I’ve always marveled at the trust and obedience of many Bible characters. Pack up your belongings and family and move. Drop your nets and follow me. Take my hand and follow. It seems so simple. Why is it so hard? For me, it’s hard, in part, because I want to be the one holding the hand and guiding. Isn’t it ironic how often people of faith are also control freaks. I’m talking about myself here. I want to be the one holding the hand and I want to be the one leading. Instead of viewing the world with Christ’s compassion, I view the world with judgements and decide just how it should be. I see splinters in everybody’s eyes and I can’t seem to recognize the beam in my own eye. To paraphrase Reinhold Neihbur’s famous prayer. One part is taking God’s hand and submitting my will to God’s will. The courage to change things I can. And one part is letting go of some hands. The serenity to accept things I cannot change. And the wisdom to know the difference.
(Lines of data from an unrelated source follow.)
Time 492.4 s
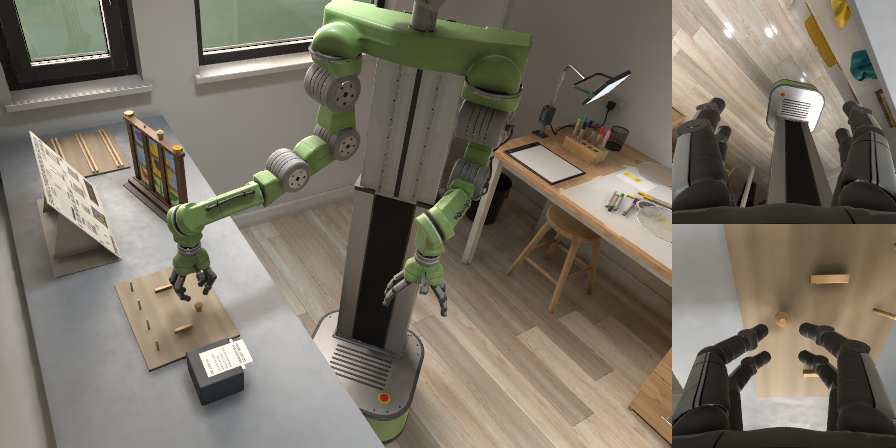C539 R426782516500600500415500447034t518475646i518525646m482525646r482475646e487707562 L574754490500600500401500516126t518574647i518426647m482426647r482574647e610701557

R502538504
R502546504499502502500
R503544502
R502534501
This lesson hit me recently. We live across the street from a wonderful park where my kids love to play. On a recent warm evening, my wife and I were sitting outside in our front yard. My youngest son, Seth, a recent kindergarten graduate, asked if he could cross the street and play with his brothers in the park. My wife told him to look both ways, be careful and go ahead. My mouth dropped open and I looked at my wife like she had grown a third eye. Excuse me?!? Did I miss the memo? When did the rules change? It is an unwritten rule in the O’Reilly household that until a certain age, the youngest brother must always hold the hand of an older brother or an adult in order to cross the street to the park. I jumped up and told Seth that he would need to hold my hand if he wanted to cross the street. When I reached to grab his hand he immediately pulled away and exclaimed, "But mom said it was okay!" Being the veteran of thousands of father-son skirmishes, I was quite familiar with the divide and conquer tactic and was not about to be taken in. "You have to hold my hand!" Seth leaned in to me and whispered quietly so his brothers would not hear, "but dad, I’m not a baby anymore." I stopped and took a long look at my son. I asked him if he would take my hand and lead me across the street. He agreed.
This was a good lesson for me, but a hard lesson. I think it’s normal to want to be in control. It’s normal to think I know what is best. I have to ask myself quite often, am I offering my hand to help this person or am I offering my hand because I think I can fix this person? Discernment in this area is important. It is a constant struggle. One of my biggest desires in life is to be an ambassador for Christ. When I’m operating in control freak mode I am not an ambassador, but a stumbling block, standing between God and the person. My prayer is for wisdom and discernment in this area and to simply trust in God’s wisdom, love and forgiveness.